Greenaway sentou-se numa rocha.
- Não faço ideia, mas tenho a certeza de que disparei sobre alguém com a mão de outra pessoa. Acertei-lhe na cabeça...
- A mesma pessoa que apanhou a minha arma? Seria essa pessoa que eu vi no meu corpo? – Greenaway encolheu os ombros.
- Posso procurar a minha arma, isto é, se você me disser para onde a atirou?
- Procure atrás desse arbusto. – falei mais alto quando ele se afastou – Teve tempo de ver onde estava?
- Era uma espécie de armeiro, um armeiro de luxo. Havia muitas armas de diversas épocas em mostruários de veludo. Encontrei-a! Vamos embora daqui, Pramitt?
- Vamos no meu carro, o seu não consegue sair daqui sozinho. Já é o segundo em poucos dias, ehm?
- Ele era gordo...
- Como?!
- Estou a dizer que ele era gordo, muito gordo. E usava uma peruca empoada.
- E provavelmente a esta hora está preso. – o Plymouth arrancou com suavidade.
- Provavelmente a esta hora está morto...
Olhei para ele sem perceber.
- Esta semana existe pena de morte para homicídios...
Não lhe disse nada e fixei o meu interesse na estrada. Durante todo aquele tempo não passara ninguém.
O café estava bem forte, como Phoebe o gostava de fazer. Vincent olhava taciturno para a imagem holográfica da televisão e eu olhava para Phoebe, sem saber o que fazer ou dizer.
Alguém nos usara para cometer um homicídio, um crime cometido um pouco por cada um de nós sem o sabermos. Eu e Vincent reconstituíramos toda a sequência ao longo das transferências através do que cada um de nós vira e fizera. Mas como fora tudo aquilo possível, quem era suficientemente poderoso para manipular as mentes dos outros?
- Mais café, Elder?
- Obrigado Phoebe. – estendi-lhe a minha caneca – E tu, Vincent?
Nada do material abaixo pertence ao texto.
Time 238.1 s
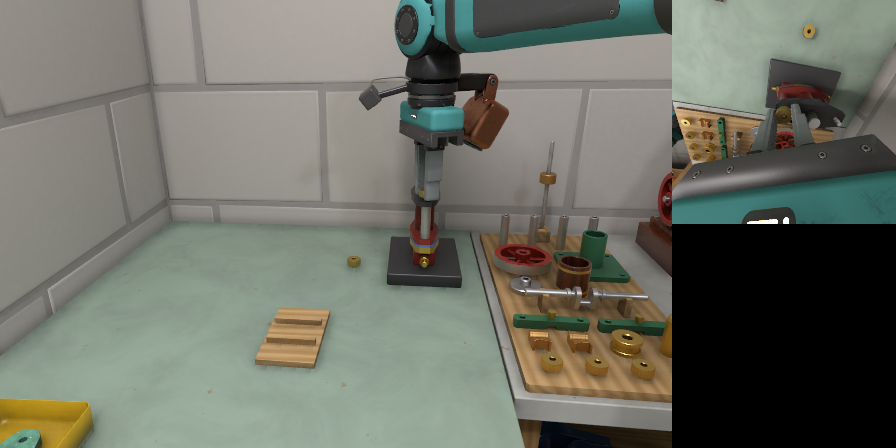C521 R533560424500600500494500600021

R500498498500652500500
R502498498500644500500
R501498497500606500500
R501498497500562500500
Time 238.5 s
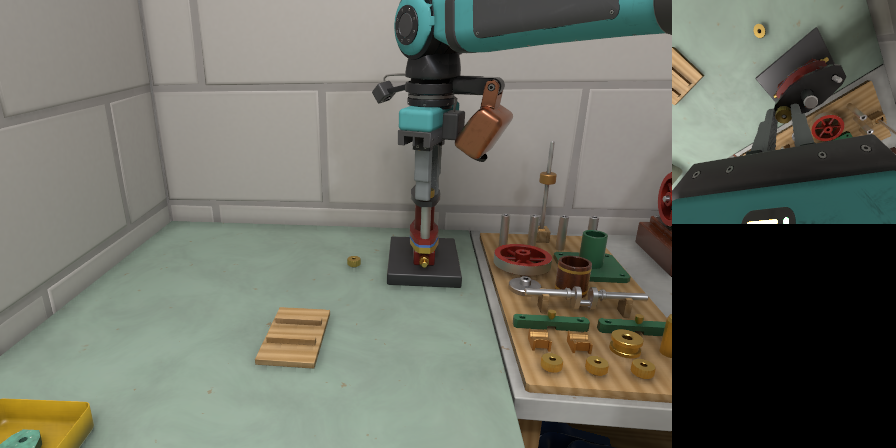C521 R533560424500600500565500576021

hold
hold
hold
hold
Vincent não me ouviu, tinha o olhar fixo na imagem da holo-TV e tentava aumentar o volume do som com o comando.
"-...A execução seguiu o rito usado na França do século XVII. O instrumento que vêem agora tem o curioso nome de guilhotina e é verdadeiramente eficaz." – a imagem mostrou a execução. Seria difícil juntarmos novamente a cabeça do desgraçado ao corpo e arrancar-lhe a sua parte da história.
- Era ele?
Vincent Greenaway confirmou com a cabeça.
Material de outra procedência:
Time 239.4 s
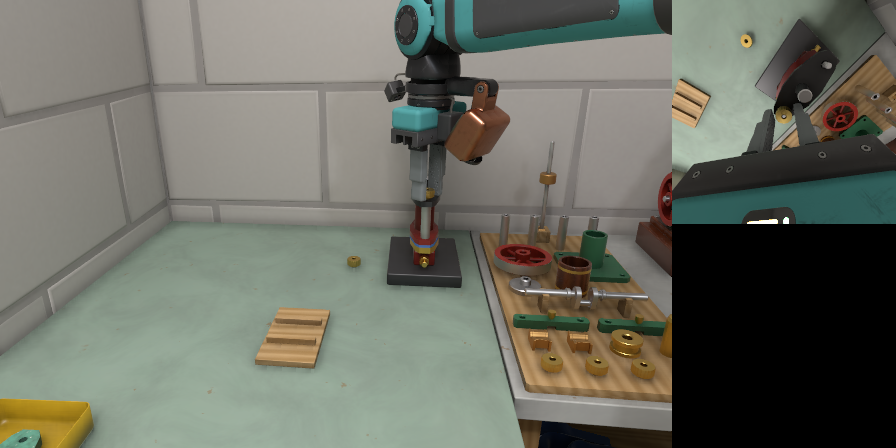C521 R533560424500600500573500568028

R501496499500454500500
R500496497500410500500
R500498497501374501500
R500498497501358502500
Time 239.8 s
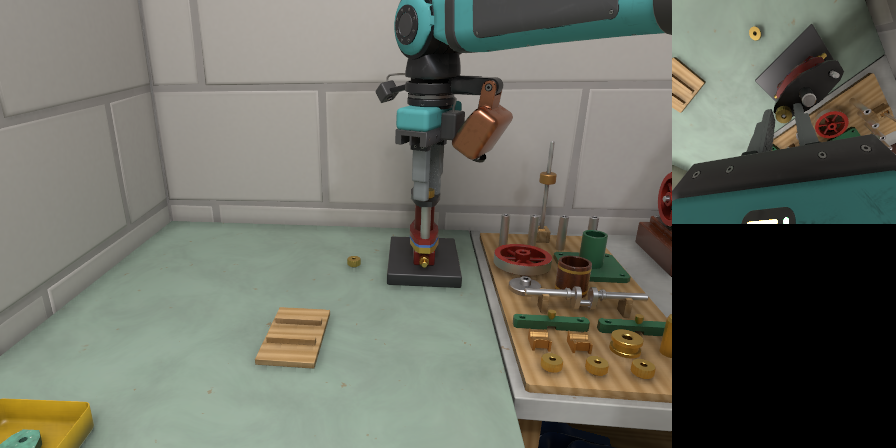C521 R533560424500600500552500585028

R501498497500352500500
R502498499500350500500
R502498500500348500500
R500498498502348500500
- A menos que hoje tenham executado dois sujeitos gordos...
- Não ouvi o princípio da notícia.
- Estava noutro canal; vou requerer a repetição ao serviço noticioso. – Phoebe tirou o comando a Vincent e digitou a sequência adequada. As letras pairaram no ar: a partir do momento em que aceite esta transmissão, ela ser-lhe-á cobrada à taxa de 5 W$ cada 10 segundos. Indique o modo de cobrança.
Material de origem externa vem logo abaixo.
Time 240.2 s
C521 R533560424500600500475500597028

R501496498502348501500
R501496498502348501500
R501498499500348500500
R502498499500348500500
Depois de Phoebe dar a indicação à máquina a notícia foi repetida:
- "O cidadão Wilbur Teeling, comerciante de armas antigas, foi hoje executado pelo assassínio do digno Administrador do Sistema Computacional de Justiça e Imposições Morais, Walter Scherer. O homicídio foi cometido no estabelecimento de Mr. Teeling, que recebera a honra de ser visitado pelo ASCJIM, conhecido coleccionador de armas. Não se conhecem os motivos pelos quais Mr. Teeling cometeu tal acto, mas o crime foi dado como provado e o acusado foi executado, pois a pena de morte para tais crimes está em vigor durante esta semana. A execução seguiu o rito usado..." – Phoebe desactivou o aparelho, aquele pedaço já o conhecíamos.